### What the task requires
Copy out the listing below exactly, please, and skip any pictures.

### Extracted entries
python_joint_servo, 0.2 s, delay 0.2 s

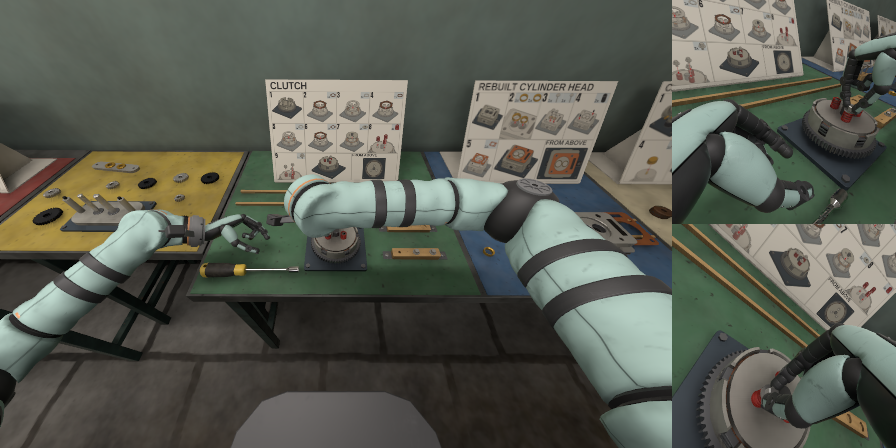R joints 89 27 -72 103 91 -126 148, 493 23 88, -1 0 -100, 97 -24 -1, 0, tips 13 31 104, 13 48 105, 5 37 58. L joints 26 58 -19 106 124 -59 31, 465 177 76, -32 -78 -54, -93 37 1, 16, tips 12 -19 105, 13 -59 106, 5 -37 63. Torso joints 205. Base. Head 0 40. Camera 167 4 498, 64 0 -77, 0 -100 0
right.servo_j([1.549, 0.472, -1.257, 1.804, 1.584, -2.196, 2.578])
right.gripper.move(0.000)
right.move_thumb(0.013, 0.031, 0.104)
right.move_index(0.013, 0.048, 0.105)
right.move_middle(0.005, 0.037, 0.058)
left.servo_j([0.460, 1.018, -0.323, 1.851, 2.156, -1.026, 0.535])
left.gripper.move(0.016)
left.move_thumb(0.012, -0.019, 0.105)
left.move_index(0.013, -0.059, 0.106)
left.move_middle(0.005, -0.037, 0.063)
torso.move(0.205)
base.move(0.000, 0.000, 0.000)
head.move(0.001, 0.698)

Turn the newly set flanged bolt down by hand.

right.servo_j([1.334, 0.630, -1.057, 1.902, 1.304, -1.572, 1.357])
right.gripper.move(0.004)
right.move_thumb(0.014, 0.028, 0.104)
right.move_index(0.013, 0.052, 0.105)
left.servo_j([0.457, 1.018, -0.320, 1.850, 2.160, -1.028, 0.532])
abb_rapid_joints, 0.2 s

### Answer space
python_joint_servo, 0.2 s, delay 0.2 s

R joints 89 27 -72 103 91 -126 148, 493 23 88, -1 0 -100, 97 -24 -1, 0, tips 13 31 104, 13 48 105, 5 37 58. L joints 26 58 -19 106 124 -59 31, 465 177 76, -32 -78 -54, -93 37 1, 16, tips 12 -19 105, 13 -59 106, 5 -37 63. Torso joints 205. Base. Head 0 40. Camera 167 4 498, 64 0 -77, 0 -100 0
right.servo_j([1.549, 0.472, -1.257, 1.804, 1.584, -2.196, 2.578])
right.gripper.move(0.000)
right.move_thumb(0.013, 0.031, 0.104)
right.move_index(0.013, 0.048, 0.105)
right.move_middle(0.005, 0.037, 0.058)
left.servo_j([0.460, 1.018, -0.323, 1.851, 2.156, -1.026, 0.535])
left.gripper.move(0.016)
left.move_thumb(0.012, -0.019, 0.105)
left.move_index(0.013, -0.059, 0.106)
left.move_middle(0.005, -0.037, 0.063)
torso.move(0.205)
base.move(0.000, 0.000, 0.000)
head.move(0.001, 0.698)

Turn the newly set flanged bolt down by hand.

right.servo_j([1.334, 0.630, -1.057, 1.902, 1.304, -1.572, 1.357])
right.gripper.move(0.004)
right.move_thumb(0.014, 0.028, 0.104)
right.move_index(0.013, 0.052, 0.105)
left.servo_j([0.457, 1.018, -0.320, 1.850, 2.160, -1.028, 0.532])
abb_rapid_joints, 0.2 s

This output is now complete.